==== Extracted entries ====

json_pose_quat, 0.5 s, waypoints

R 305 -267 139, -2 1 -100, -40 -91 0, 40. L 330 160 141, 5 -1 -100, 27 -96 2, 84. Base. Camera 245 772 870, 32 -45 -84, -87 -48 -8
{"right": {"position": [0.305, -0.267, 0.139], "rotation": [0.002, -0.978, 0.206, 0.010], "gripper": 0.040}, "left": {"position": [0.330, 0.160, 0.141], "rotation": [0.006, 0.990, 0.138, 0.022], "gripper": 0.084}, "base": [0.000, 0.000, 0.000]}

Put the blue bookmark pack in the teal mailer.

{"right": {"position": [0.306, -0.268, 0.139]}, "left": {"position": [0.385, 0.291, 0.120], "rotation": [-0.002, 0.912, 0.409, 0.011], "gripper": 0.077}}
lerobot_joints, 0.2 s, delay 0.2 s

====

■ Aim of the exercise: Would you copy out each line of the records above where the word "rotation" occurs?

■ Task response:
{"right": {"position": [0.305, -0.267, 0.139], "rotation": [0.002, -0.978, 0.206, 0.010], "gripper": 0.040}, "left": {"position": [0.330, 0.160, 0.141], "rotation": [0.006, 0.990, 0.138, 0.022], "gripper": 0.084}, "base": [0.000, 0.000, 0.000]}
{"right": {"position": [0.306, -0.268, 0.139]}, "left": {"position": [0.385, 0.291, 0.120], "rotation": [-0.002, 0.912, 0.409, 0.011], "gripper": 0.077}}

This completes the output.